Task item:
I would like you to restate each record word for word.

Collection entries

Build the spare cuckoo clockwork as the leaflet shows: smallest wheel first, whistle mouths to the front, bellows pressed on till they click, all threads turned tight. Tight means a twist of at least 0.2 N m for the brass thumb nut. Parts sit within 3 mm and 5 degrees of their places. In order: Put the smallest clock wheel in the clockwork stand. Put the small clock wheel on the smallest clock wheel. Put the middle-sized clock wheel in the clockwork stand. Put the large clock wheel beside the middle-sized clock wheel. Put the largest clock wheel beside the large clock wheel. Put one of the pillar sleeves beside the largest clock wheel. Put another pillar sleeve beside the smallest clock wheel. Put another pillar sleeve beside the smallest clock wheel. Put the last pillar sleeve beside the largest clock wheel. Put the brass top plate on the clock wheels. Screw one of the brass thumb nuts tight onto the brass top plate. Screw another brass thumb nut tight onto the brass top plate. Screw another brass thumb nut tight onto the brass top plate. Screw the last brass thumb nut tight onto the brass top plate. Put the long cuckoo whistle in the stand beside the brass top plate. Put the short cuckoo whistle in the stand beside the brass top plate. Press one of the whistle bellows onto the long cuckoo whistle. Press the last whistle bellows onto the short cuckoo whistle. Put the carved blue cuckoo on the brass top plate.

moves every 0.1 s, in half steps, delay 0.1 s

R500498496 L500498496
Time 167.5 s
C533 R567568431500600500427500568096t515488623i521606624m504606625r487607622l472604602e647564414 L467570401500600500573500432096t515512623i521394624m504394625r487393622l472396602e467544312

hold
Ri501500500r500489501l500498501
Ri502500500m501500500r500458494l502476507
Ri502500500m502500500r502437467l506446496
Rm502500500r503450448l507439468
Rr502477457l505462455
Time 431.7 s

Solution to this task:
Build the spare cuckoo clockwork as the leaflet shows: smallest wheel first, whistle mouths to the front, bellows pressed on till they click, all threads turned tight. Tight means a twist of at least 0.2 N m for the brass thumb nut. Parts sit within 3 mm and 5 degrees of their places. In order: Put the smallest clock wheel in the clockwork stand. Put the small clock wheel on the smallest clock wheel. Put the middle-sized clock wheel in the clockwork stand. Put the large clock wheel beside the middle-sized clock wheel. Put the largest clock wheel beside the large clock wheel. Put one of the pillar sleeves beside the largest clock wheel. Put another pillar sleeve beside the smallest clock wheel. Put another pillar sleeve beside the smallest clock wheel. Put the last pillar sleeve beside the largest clock wheel. Put the brass top plate on the clock wheels. Screw one of the brass thumb nuts tight onto the brass top plate. Screw another brass thumb nut tight onto the brass top plate. Screw another brass thumb nut tight onto the brass top plate. Screw the last brass thumb nut tight onto the brass top plate. Put the long cuckoo whistle in the stand beside the brass top plate. Put the short cuckoo whistle in the stand beside the brass top plate. Press one of the whistle bellows onto the long cuckoo whistle. Press the last whistle bellows onto the short cuckoo whistle. Put the carved blue cuckoo on the brass top plate.

moves every 0.1 s, in half steps, delay 0.1 s

R500498496 L500498496
Time 167.5 s
C533 R567568431500600500427500568096t515488623i521606624m504606625r487607622l472604602e647564414 L467570401500600500573500432096t515512623i521394624m504394625r487393622l472396602e467544312

hold
Ri501500500r500489501l500498501
Ri502500500m501500500r500458494l502476507
Ri502500500m502500500r502437467l506446496
Rm502500500r503450448l507439468
Rr502477457l505462455
Time 431.7 s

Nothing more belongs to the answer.